I am using the line:
my.data <- readLines('c:/users/mark w miller/simple R programs/test_for_r.docx')
to try to read an MSWord file containing the following text:
A 20 1000 AA
B 30 1001 BB
C 10 1500 CC
I get a warning message that says:
Warning message: In readLines("c:/users/mark w miller/simple R programs/test_for_r.docx") : incomplete final line found on 'c:/users/mark w miller/simple R programs/test_for_r.docx'
and my.data
appears to be gibberish:
# [1] "PK\003\004\024" "¤l" "ÈFÃË‹Átí"
I know with this simple example I could easily convert the MSWord file to a different format. However, my actual data files consist of complex tables that were typed decades ago and then scanned into pdf documents later. Age of the original paper document and perhaps imperfections in the original paper, typing and/or scanning process has resulted in some letters and numbers not being very clear. So far converting the pdf files to MSWord seems to be the most successful at correctly translating the tables. Converting the MSWord files to Excel or rich text, etc, has not been very successful. Even after conversion to MSWord the resulting files are very complex and contain numerous errors. I thought if I could read the MSWord files into R that might be the most efficient way to edit and correct them.
I am aware of 'package tm' that I guess can read MSWord files into R, but I am a little concerned about using it because it seems to require installing third-party software.

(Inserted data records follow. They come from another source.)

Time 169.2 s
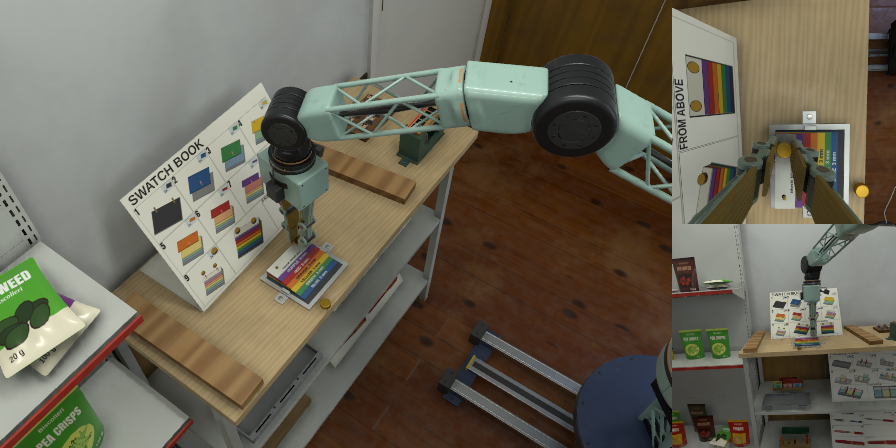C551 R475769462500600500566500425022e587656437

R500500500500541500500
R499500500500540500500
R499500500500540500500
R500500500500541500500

Thank you for any suggestions.
Upvotes: 14
Views: 21109
Reputation: 2950
In case it helps anyone else, https://cran.r-project.org/web/packages/readtext/vignettes/readtext_vignette.html, it appears there's a new package dedicated specifically to reading text data, including Word files (also new .docx
format).
Upvotes: 8
Reputation: 1986
You can do this with RDCOMClient very easily. In saying so, some characters will not read in correctly.
require(RDCOMClient)
# Create the connection
wordApp <- COMCreate("Word.Application")
# Let's set visible to true so you can see it run
wordApp[["Visible"]] <- TRUE
# Define the file we want to open
wordFileName <- "c:/path/to/word/doc.docx"
# Open the file
doc <- wordApp[["Documents"]]$Open(wordFileName)
# Print the text
print(doc$range()$text())
Upvotes: 1
Reputation: 13123
I have not figured out how to read the MSWord file into R, but I have gotten the contents into a format that R can read.

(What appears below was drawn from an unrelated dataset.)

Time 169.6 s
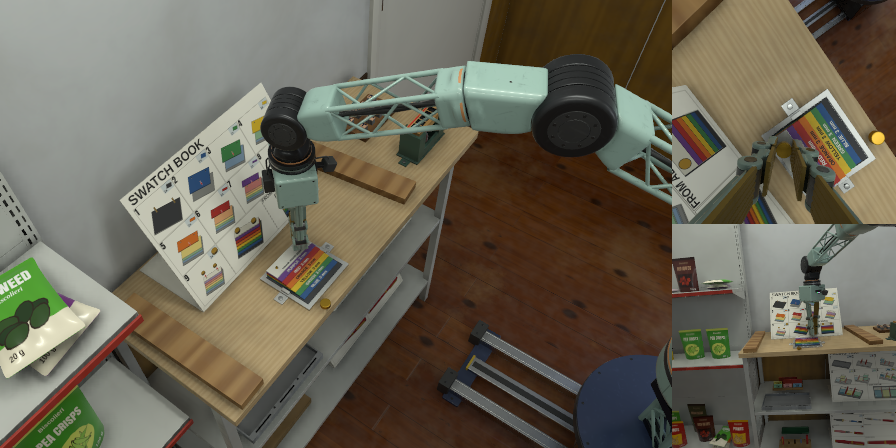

I converted a pdf to MSWord with Acrobat X Pro
The original tables had solid vertical lines separating columns. It turns out these vertical lines were disrupting the format of the data when I converted an MSWord file to a text file, but I was able to delete the lines from an MSWord file before creating a text file.

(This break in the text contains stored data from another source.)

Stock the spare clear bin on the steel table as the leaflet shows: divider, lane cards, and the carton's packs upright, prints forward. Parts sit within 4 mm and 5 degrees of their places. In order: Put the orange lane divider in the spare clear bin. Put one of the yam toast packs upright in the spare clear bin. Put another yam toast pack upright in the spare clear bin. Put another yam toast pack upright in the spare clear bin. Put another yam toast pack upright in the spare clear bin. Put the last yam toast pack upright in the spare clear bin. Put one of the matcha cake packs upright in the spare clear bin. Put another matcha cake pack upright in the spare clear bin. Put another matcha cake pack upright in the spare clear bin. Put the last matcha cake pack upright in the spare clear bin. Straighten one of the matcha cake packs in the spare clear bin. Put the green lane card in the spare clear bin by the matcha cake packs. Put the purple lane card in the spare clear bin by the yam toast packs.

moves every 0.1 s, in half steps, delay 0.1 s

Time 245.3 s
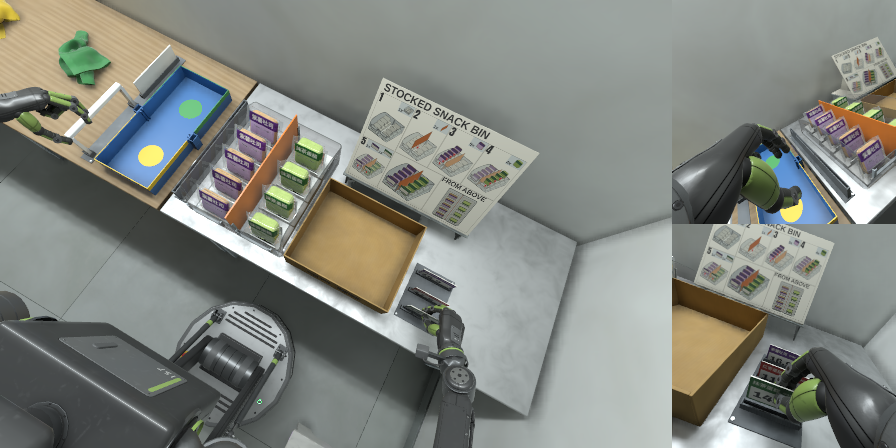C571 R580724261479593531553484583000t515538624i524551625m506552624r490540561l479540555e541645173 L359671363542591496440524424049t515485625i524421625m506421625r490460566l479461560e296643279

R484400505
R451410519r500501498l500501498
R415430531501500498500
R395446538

Convert the MSWord file to a text file after deleting vertical lines in Step 2.
Resulting text files still require extensive editing, but at least the data are largely present in a format R can read and I will not have to re-enter all data in the pdfs by hand, saving many hours of work.
Upvotes: 1
Reputation: 33802
First, readLines() is not the correct solution, since a Word file is not a text (that is plain, ASCII text) file.
The Word-related function in the tm package is called readDOC() but both it and the required third-party tool (Antiword) are for older Word files (up to Word 2003) and will not work using newer .docx files.
The best I can suggest is that you try readPDF(), also found in the tm package. Note: it requires that the tool pdftotext is installed on your system. Easy for Linux, no idea about Windows. Alternatively, find a Windows tool which converts PDF to plain, ASCII text files (not Word files) - they should open and display correctly using Notepad on Windows - then try readLines() again. However, given that your PDF files are old and come from a scanner, conversion to text might be difficult.
Finally: I realise that you did not make the original decision in this instance, but for anybody else - Word and PDF are not appropriate formats for storing data that you want to parse.
Upvotes: 8